Side effects of chemotherapy are highly dependent of the drug in use. Each protocol is different and monitoring is tailored to fit each individual situation. Most chemotherapy agents have a “BAG” – Bone marrow suppression, Alopecia (hair loss), and Gastrointestinal – of side effects. The reason these side effects are so common after chemotherapy administration is because these tissues contain cells that are rapidly growing and therefore inherently sensitive to chemotherapy.

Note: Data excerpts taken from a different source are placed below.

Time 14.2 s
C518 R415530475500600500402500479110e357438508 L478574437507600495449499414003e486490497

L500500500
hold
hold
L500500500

Therefore, cells such as those found in the bone marrow, as well as gastrointestinal epithelial cells and hair follicle cells that rapidly turnover are quite sensitive to chemotherapy, whereas cells that slowly turnover, or do not turnover (e.g., spinal cord, muscle, etc.) are generally extremely resistant to most chemotherapy agents.

Hair loss is a rare side effect of chemotherapy in dog and cats, though it can occur in any breed of dog.

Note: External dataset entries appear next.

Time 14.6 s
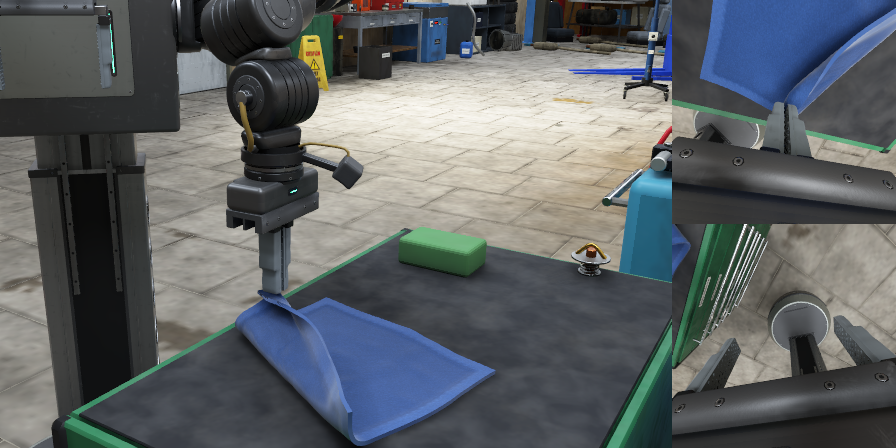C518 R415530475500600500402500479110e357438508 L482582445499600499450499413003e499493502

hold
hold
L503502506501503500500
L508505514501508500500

Gastroenteritis (vomiting and diarrhea) is seen in 15% of dogs and cats receiving the majority of chemotherapy drugs, whereas nausea is thought to be seen in 50%. This side effect is generally seen 3 to 4 days after chemotherapy administration and lasts for 2 to 4 days. Gastroenteritis is the most common side effect noted with chemotherapeutics.

What Monitoring Is Recommended For My Pet? 

A pre-treatment complete blood count is required within 24 hours before EVERY chemotherapy administration that causes bone marrow suppression.

What Are The Treatments For Side Effects? 

Medications that reduce the risk of vomiting and diarrhea are often used in patients receiving chemotherapy.  These medications are often administered proactively and on an as-needed basis.

What Are Other Cancer Treatments? 

Surgery and radiation therapy are the other legs of cancer treatment in pets. Radiation therapy is typically conducted at universities or large referral centers.

Monoclonal antibody therapy is a promising treatment modality that is on the rise in veterinary medicine. Currently, in human medicine, monoclonal antibodies are used as an adjunctive treatment for cancer patients.